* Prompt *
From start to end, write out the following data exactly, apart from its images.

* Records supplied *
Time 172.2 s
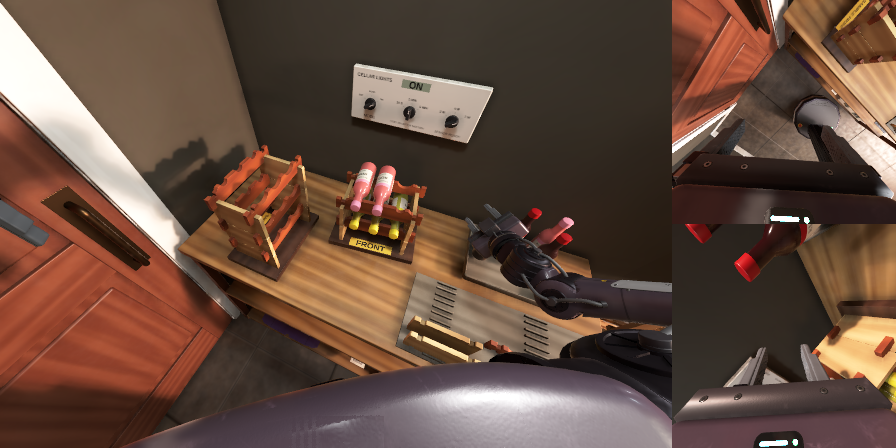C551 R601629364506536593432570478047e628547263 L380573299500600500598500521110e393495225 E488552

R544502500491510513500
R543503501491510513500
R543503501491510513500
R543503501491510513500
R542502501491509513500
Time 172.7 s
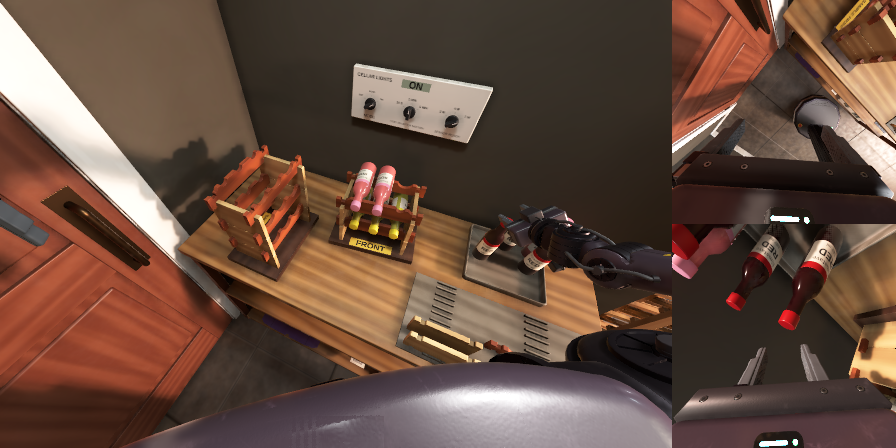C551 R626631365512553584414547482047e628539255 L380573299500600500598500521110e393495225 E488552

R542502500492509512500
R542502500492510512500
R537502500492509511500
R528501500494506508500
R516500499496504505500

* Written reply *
Time 172.2 s
C551 R601629364506536593432570478047e628547263 L380573299500600500598500521110e393495225 E488552

R544502500491510513500
R543503501491510513500
R543503501491510513500
R543503501491510513500
R542502501491509513500
Time 172.7 s
C551 R626631365512553584414547482047e628539255 L380573299500600500598500521110e393495225 E488552

R542502500492509512500
R542502500492510512500
R537502500492509511500
R528501500494506508500
R516500499496504505500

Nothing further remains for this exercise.